Lei è entrata in pista, e non ha dato ascolto nemmeno a sua madre.
«Mamma ha saputo dei dolori prima della gara, povera, immagino il suo cuoricino come batteva. Mi diceva “non stare all’interno perché con tante atlete ci possono essere cadute, puoi rimanere bloccata”. Però io ho giocato il mio gioco».
Cosa significa un’italiana argento nei 10 mila?
«Contare in una gara in cui il trono appartiene all’Africa. C’erano tre keniane, tre etiopi, le ugandesi, poi le rifugiate che hanno cittadinanza europea o americana.
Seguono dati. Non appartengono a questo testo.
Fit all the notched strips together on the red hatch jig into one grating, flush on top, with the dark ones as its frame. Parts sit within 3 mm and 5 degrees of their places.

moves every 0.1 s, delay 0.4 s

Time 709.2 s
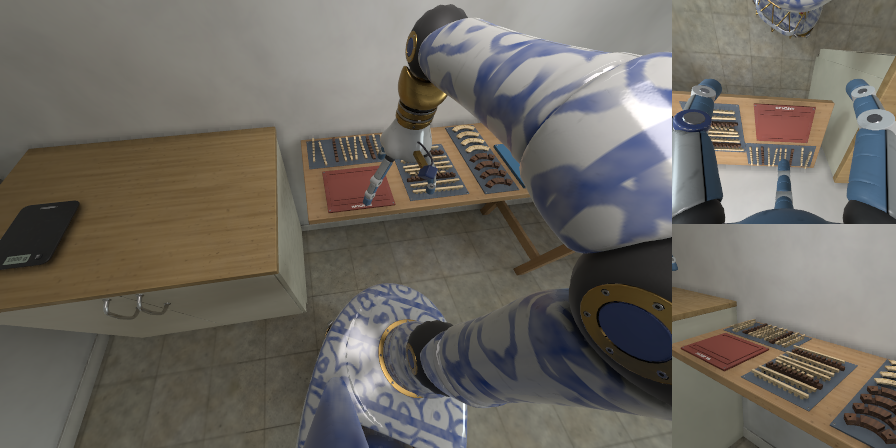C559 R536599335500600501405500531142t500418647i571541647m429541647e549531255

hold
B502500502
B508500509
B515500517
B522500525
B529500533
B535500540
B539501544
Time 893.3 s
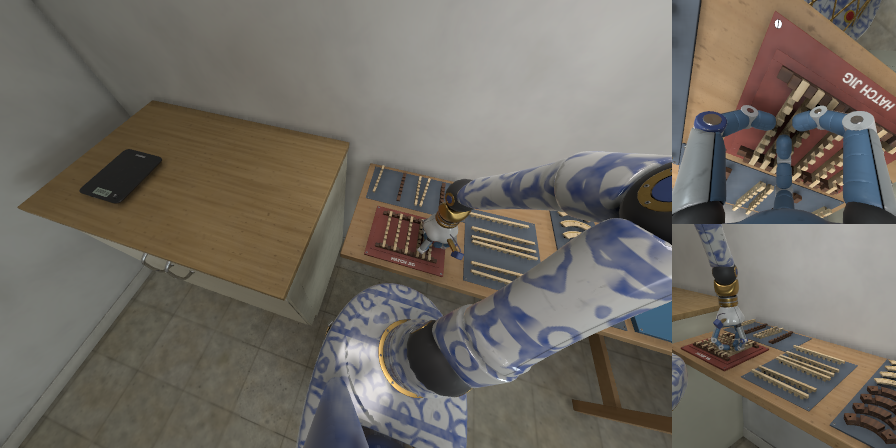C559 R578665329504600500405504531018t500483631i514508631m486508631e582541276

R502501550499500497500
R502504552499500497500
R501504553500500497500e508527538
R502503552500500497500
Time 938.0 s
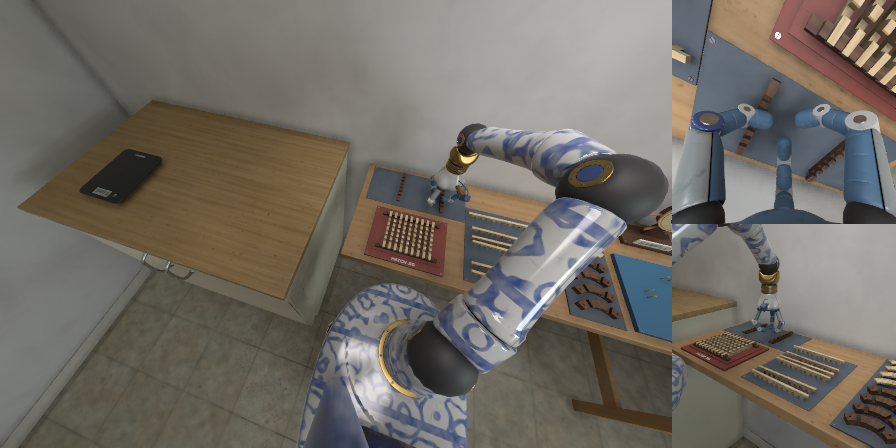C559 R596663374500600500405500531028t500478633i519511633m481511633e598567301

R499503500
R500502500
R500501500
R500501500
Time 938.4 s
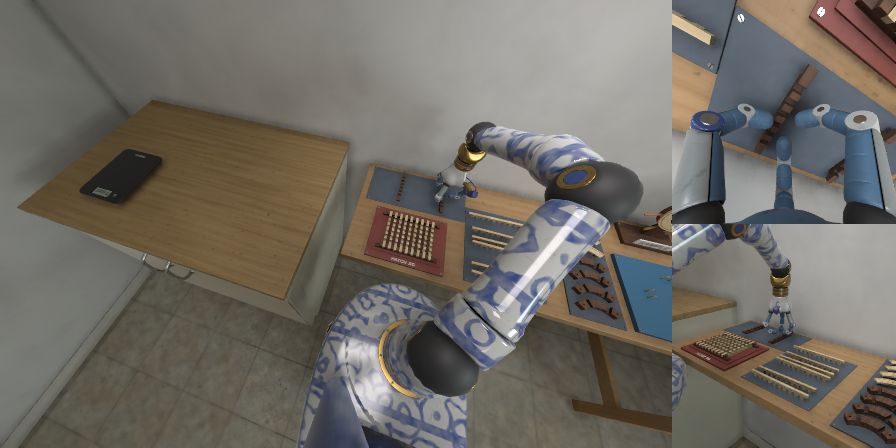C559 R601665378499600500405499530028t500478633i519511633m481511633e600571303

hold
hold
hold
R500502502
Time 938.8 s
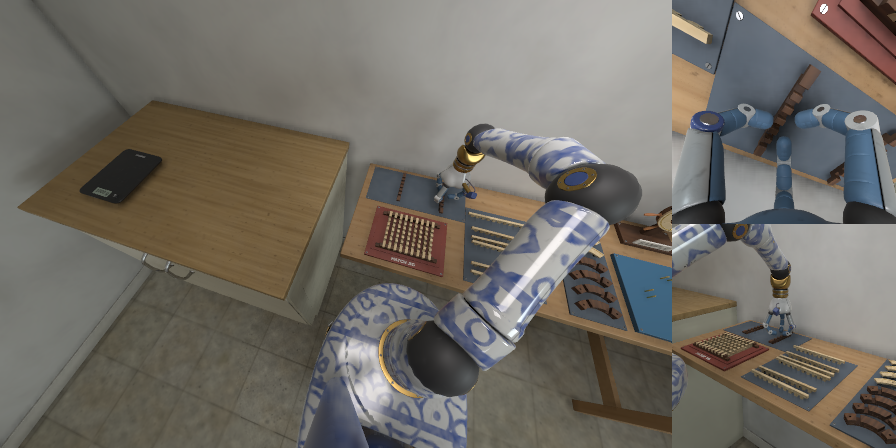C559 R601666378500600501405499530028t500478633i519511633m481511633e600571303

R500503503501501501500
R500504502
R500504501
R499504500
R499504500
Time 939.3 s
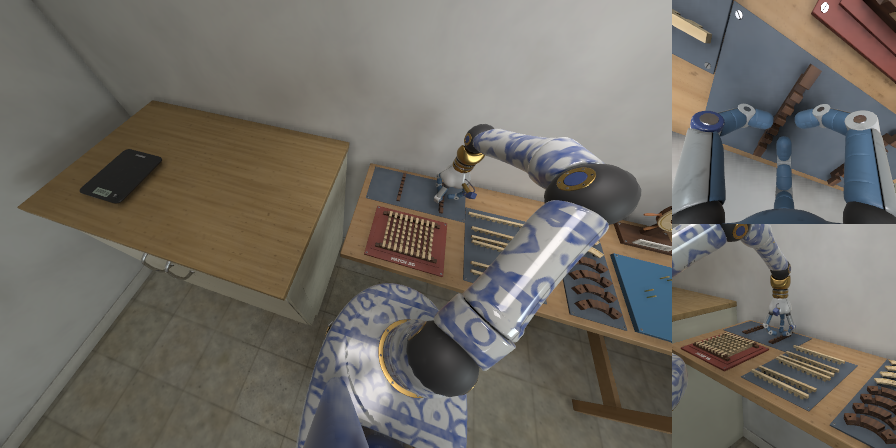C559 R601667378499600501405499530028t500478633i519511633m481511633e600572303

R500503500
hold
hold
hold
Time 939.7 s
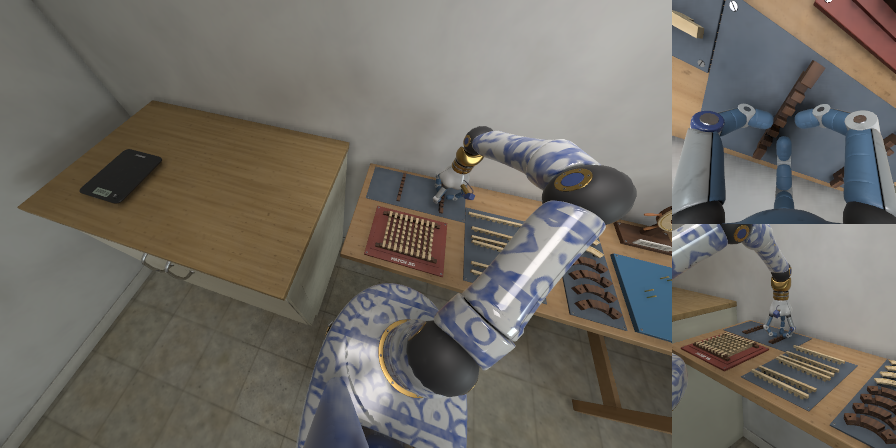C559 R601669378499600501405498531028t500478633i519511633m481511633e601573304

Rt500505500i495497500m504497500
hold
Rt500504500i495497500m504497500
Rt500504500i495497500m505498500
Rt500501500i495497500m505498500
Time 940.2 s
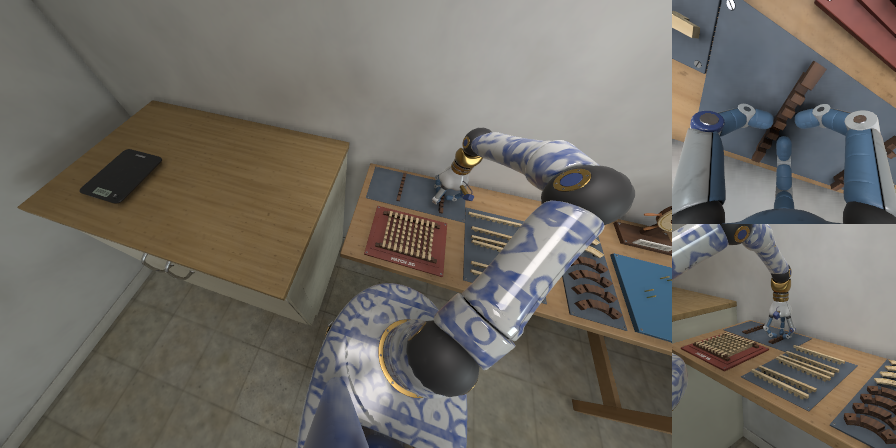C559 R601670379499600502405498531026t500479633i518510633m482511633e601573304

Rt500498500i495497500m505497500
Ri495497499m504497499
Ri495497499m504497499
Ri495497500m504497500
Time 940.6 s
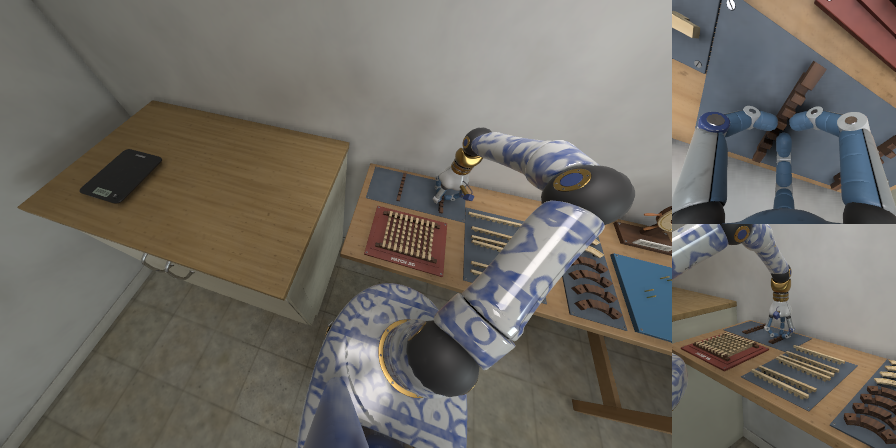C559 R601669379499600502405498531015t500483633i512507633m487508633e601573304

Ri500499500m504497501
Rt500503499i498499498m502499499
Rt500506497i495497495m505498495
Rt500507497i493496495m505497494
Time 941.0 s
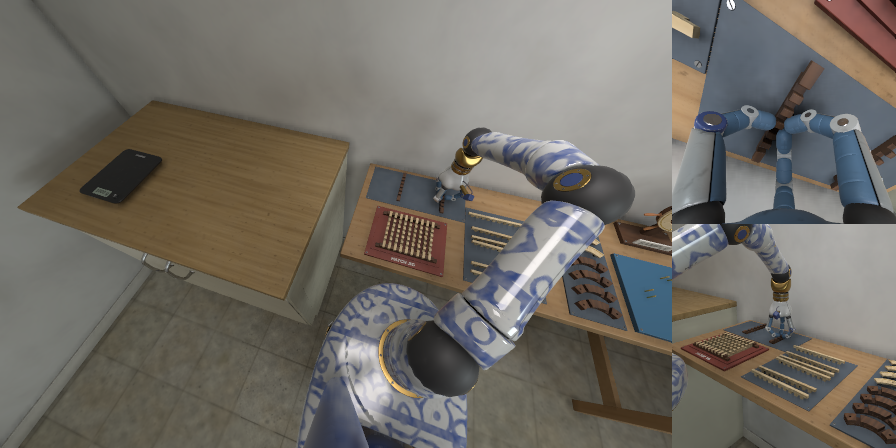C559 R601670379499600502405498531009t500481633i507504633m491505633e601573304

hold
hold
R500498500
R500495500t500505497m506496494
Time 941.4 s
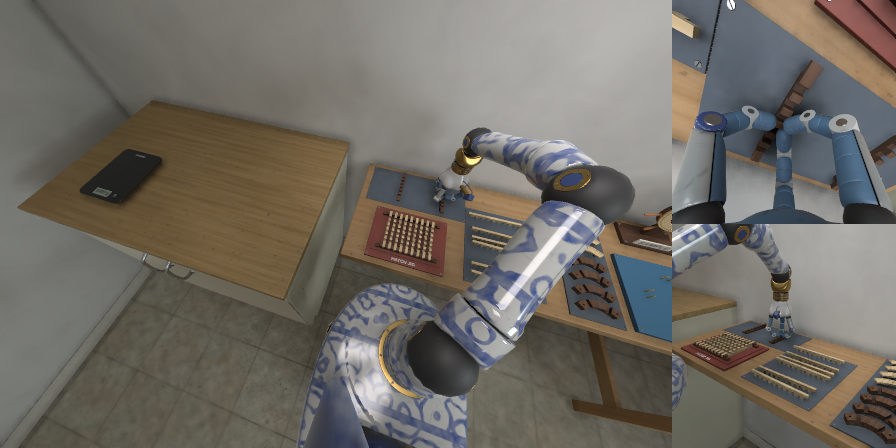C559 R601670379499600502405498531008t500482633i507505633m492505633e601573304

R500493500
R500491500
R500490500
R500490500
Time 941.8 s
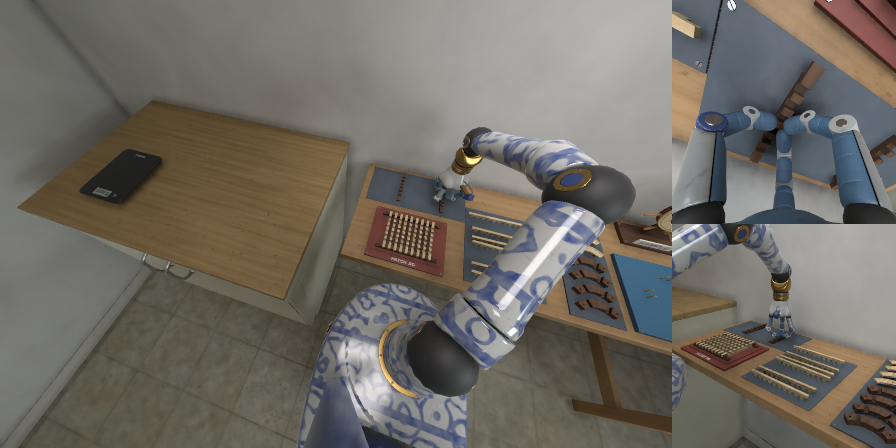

Parti già in svantaggio con le prime dieci posizioni occupate».
Non si è spaventata quando vedeva in tv le prime gare?
«Da piccolina ero seduta per terra mentre guardavo le Olimpiadi di Londra, vedevo tutte queste atlete africane, così leggere e veloci, ritrovarmi oggi in mezzo a loro mi fa una certa impressione».
Come si descrive?
«Molto metodica, prima delle gare dico: “A quest’ora si mangia, a questa si va dal fisio, si prende il bus”. Non un minuto prima, non uno dopo».
È iscritta a ingegneria edile, ha dato l’esame di architettura del legno: lo studio è un peso o un vantaggio preparando l’Olimpiade?
«Mi fa vivere con leggerezza. Nella mia vita non c’è solo l’atletica, mi dico che sono una 24enne come le altre, che studia, si impegna. Non pensare solo allo sport aiuta l’agonismo».
Jacobs negli States, Ceccon andrà in Australia: lei si allenerà sempre con suo papà che la segue in bici?
«Quando gli stranieri mi chiedono se voglio allenarmi con loro rispondo: “Il mio gruppo ce l’ho”. Ho mio papà e sto benissimo così».